As an undergraduate at The Lincoln University, Breauna Branch discovered that she enjoyed supporting her fellow students just as much as pursuing her BS in biology at the nation’s first Historically Black College. Now a 2020 master’s in public health candidate at Dornsife (DSPH), Branch is studying epidemiology, but she is already making time to get to know her fellow students and lend a hand.

Branch is a Dornsife Student Ambassador, volunteering her time at admissions events, open houses, student orientation days, and private advice sessions to help prospective students find their way through the admissions process, and find out what it’s like to be at Dornsife. She calms the nerves of students concerned about pursuing their interest in epidemiology. “I make it clear that it is manageable. It’s possible, even with the five quarters [a shorter time frame than most schools].”

“I advise them to just manage their time. It can be challenging with the quarter system. For me, coming from a semester system, it’s very different. It’s a much faster pace than a semester. It was definitely a shock because there’s no time to procrastinate,” Branch adds with a broad smile. “Some prospective students are concerned, because they also want to get involved, but I tell them ‘understand what’s due and plan it out. It will be a little fast, but it’s not something that you can’t handle.' One of the reasons I chose Dornsife is because I can graduate earlier than all of the other MPH graduates in 2020,” she says.

Branch also wants to take advantage of DSPH’s broad opportunities to learn about many aspects of public health. For instance, she’s excited about starting her term as a Dornsife FIRE Fellow, at the school’s Center for Firefighter Injury Research & Safety Trends (FIRST), where she will be analyzing data collected from EMS and fire houses around the city.

“I really want to strengthen the data analysis skills I’m learning in my classes and learn more about the fire service and occupational health,” she says. The FIRST Center conducts fire service injury research, epidemiology, and evaluation.
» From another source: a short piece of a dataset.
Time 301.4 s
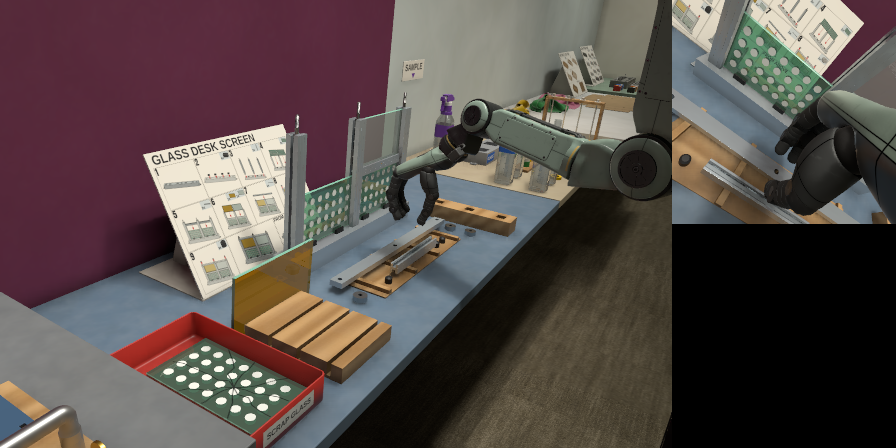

She is also a Dornsife Public Health Fellow, working as a graduate research assistant with Sharrelle Barber, ScD, MPH, assistant research professor, department of Epidemiology and Biostatistics. “Breauna will be assisting me in advancing analysis and manuscripts examining residential segregation, race, and cardiometabolic risk factors in the Brazilian Longitudinal Study of Adult Health (ELSA-Brazil) and compiling multimedia content for the Urban Inequalities and Health Online course which will be offered in winter 2020,” Barber says.
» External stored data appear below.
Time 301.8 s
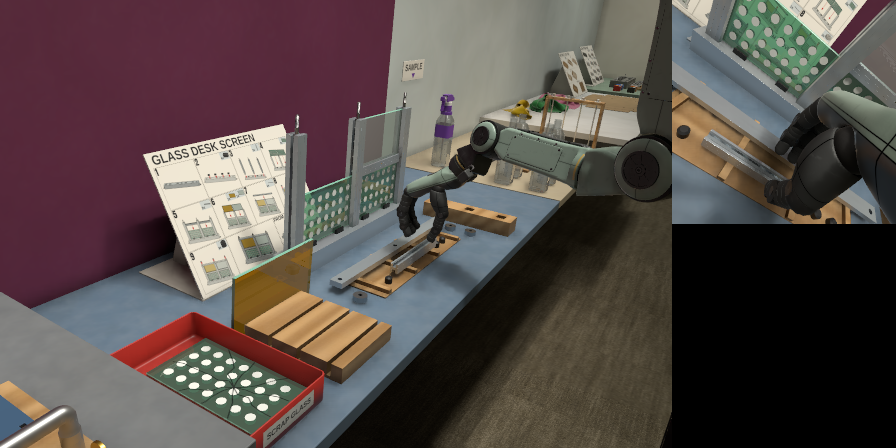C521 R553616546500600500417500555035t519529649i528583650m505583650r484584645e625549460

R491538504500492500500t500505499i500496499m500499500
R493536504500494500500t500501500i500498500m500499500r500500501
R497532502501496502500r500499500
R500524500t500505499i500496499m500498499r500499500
The one thing she does that’s not health focused is relax with one of her favorite pastimes — baking. “I really like to make lemon-glazed, blueberry muffins, cupcakes, and brownies,” Branch says. Her fellow students might be happy to know that she bakes by the dozen and “likes to share because [she] can’t eat 12 cupcakes.”
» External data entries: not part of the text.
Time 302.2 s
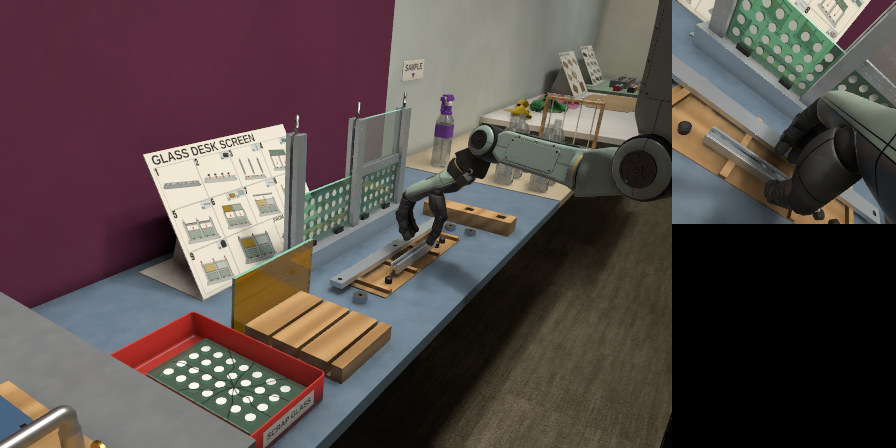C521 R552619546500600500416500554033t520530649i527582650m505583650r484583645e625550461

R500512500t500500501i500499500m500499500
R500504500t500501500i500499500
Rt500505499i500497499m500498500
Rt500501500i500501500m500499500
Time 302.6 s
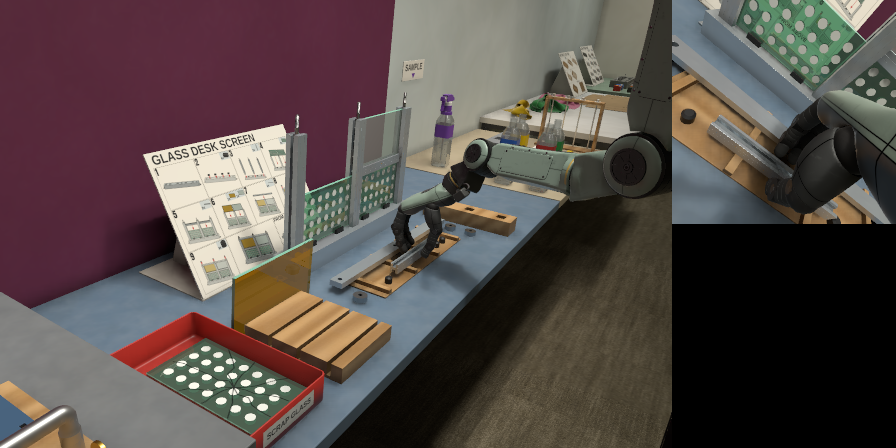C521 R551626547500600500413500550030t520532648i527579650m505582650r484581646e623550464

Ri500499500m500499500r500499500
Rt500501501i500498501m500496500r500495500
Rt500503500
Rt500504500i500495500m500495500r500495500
“If I am stressed, I will also go to the counseling center. I know mental health care has a stigma, but you don’t have to have a mental health condition to go to the counseling center, if you have a bad day, you can go. You have to make sure you are physically, as well as mentally healthy, because graduate school can stress you out.”

To her fellow students she says: “Don't ever be afraid to ask for help.”